Adoptive Cellular Therapy with Autologous Tumor-Infiltrating Lymphocytes and T-cell Receptor-Engineered T Cells Targeting Common p53 Neoantigens in Human Solid Tumors

Affiliations
Editorial

Adoptive Cellular Therapy with Autologous Tumor-Infiltrating Lymphocytes and T-cell Receptor-Engineered T Cells Targeting Common p53 Neoantigens in Human Solid Tumors

Sanghyun P Kim et al. Cancer Immunol Res. .

Abstract

Adoptive cellular therapy (ACT) targeting neoantigens can achieve durable clinical responses in patients with cancer. Most neoantigens arise from patient-specific mutations, requiring highly individualized treatments.
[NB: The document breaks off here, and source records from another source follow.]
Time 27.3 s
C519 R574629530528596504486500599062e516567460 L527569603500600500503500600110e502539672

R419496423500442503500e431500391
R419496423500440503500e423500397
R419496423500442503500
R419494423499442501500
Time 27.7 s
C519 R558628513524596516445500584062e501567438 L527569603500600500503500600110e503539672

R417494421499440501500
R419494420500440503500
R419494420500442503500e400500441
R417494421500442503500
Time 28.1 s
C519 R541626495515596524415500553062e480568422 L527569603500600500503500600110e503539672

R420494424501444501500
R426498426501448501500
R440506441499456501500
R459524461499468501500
To broaden the applicability of ACT targeting neoantigens, we focused on TP53 mutations commonly shared across different cancer types. We performed whole-exome sequencing on 163 patients with metastatic solid cancers, identified 78 who had TP53 missense mutations, and through immunologic screening, identified 21 unique T-cell reactivities. Here, we report a library of 39 T-cell receptors (TCR) targeting TP53 mutations shared among 7.3% of patients with solid tumors. These TCRs recognized tumor cells in a TP53 mutation- and human leucocyte antigen (HLA)-specific manner in vitro and in vivo. Twelve patients with chemorefractory epithelial cancers were treated with ex vivo-expanded autologous tumor-infiltrating lymphocytes (TIL) that were naturally reactive against TP53 mutations. However, limited clinical responses (2 partial responses among 12 patients) were seen. These infusions contained low frequencies of mutant p53-reactive TILs that had exhausted phenotypes and showed poor persistence. We also treated one patient who had chemorefractory breast cancer with ACT comprising autologous peripheral blood lymphocytes transduced with an allogeneic HLA-A*02-restricted TCR specific for p53R175H. The infused cells exhibited an improved immunophenotype and prolonged persistence compared with TIL ACT and the patient experienced an objective tumor regression (-55%) that lasted 6 months. Collectively, these proof-of-concept data suggest that the library of TCRs targeting shared p53 neoantigens should be further evaluated for the treatment of patients with advanced human cancers. See related Spotlight by Klebanoff, p. 919.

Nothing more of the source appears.